Characterization of TC motif-containing HO2 (1–288). (A) Spectra of the heme-bound forms of HO2 (1–288) (blue), TCcore-HO2 (1–288) (red), and TCtail-HO2 (1–288) (green). (B) Difference titrations of HO2 (1–288) (blue), TCcore-HO2 (1–288) (red), and TCtail-HO2 (1–288) (green) with heme. The percent of the total difference in absorbance at 406 nm was plotted and fit to a K_D of 3.6 nM. (C) Steady state activity of HO2 (1–288) as compared to the activity of TCcore-HO2 (1–288) and TCtail-HO2 (1–288) with and without FlAsH bound. (D) The change in the percent of total fluorescence intensity at 532 nm after excitation at 485 nm as heme was added to TCcore-G163D/C265A/C282A-HO2 (1–288) (blue) and TCtail-G163D/C265A-HO2 (1–288) (red). Data was fit to a K_D of 3.6 nM. (E) The change in the percent of total fluorescence intensity at 532 nm after excitation at 485 nm as heme was added to TCcore-H45W/G159W-HO2 (1–288) (blue) and TCtail-H45W/G159W-HO2 (1–288) (red). Both curves were fit to a K_D of 55 nM. (F) The change in the percent of total fluorescence intensity at 532 nm after excitation at 485 nm as heme was added to TCcore-H45W/G159W/C265A/C282A-HO2 (1–288) (blue) and TCtail-H45W/G159W/C265A-HO2 (1–288) (red).

Figure 5:

Heme delivery to apo-TCcore-HO2 proteins in living cells and the importance of GAPDH. The apo-TCcore-HO2 protein (A–C) or the G163D/C265A/C282A (D–F) or the H45W/G159W (G–I) variants of the TCcore-HO2 protein was expressed in heme-deficient HEK293 cells and FlAsH-labeled. The change in fluorescence intensity versus time was monitored after adding vehiclHO2 ( buffer or 5 µM heme to the cell cultures, and a decrease in FlAsH fluorescence intensity indicates heme incorporation.

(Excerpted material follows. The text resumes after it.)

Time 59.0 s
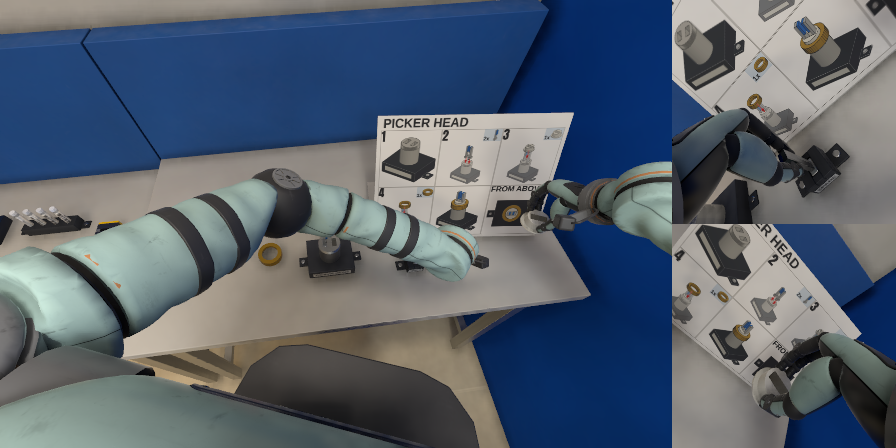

In this Figure, “siGAPDH” indicates heme was added to cells transfected with siGAPDH RNA; “scramble RNA” indicates heme was added to cells transfected with scramble RNA; “HA-GAPDH H53A” indicates heme was added to cells transfected with siGAPDH RNA and siRNA resistant HA-GAPDH H53A; and “HA-GAPDH WT” indicates heme was added to cells transfected with siGAPDH RNA and siRNA resistant HA-GAPDH. Kinetic traces are the mean ± SD of three wells and are representative of two independent experiments.

Figure 6:

Heme delivery to apo-TCtail-HO2 proteins in living cells and the importance of GAPDH. The apo-TCtail-HO2 protein (A–C) or the G163D/C265A (D–F) or the H45W/G159W (G–I) variants of the TCtail-HO2 protein was expressed in heme-deficient HEK293 cells and FlAsH-labeled. The change in fluorescence intensity versus time was monitored after adding vehicle buffer or 5 µM heme to the cell cultures, and a decrease in FlAsH fluorescence intensity indicates heme incorporation. In this Figure, “siGAPDH” indicates heme was added to cells transfected with siGAPDH RNA; “scramble RNA” indicates heme was added to cells transfected with scramble RNA; “HA-GAPDH H53A” indicates heme was added to cells transfected with siGAPDH RNA and siRNA resistant HA-GAPDH H53A; and “HA-GAPDH WT” indicates heme was added to cells transfected with siGAPDH RNA and siRNA resistant HA-GAPDH. Kinetic traces are the mean ± SD of three wells and are representative of two independent experiments.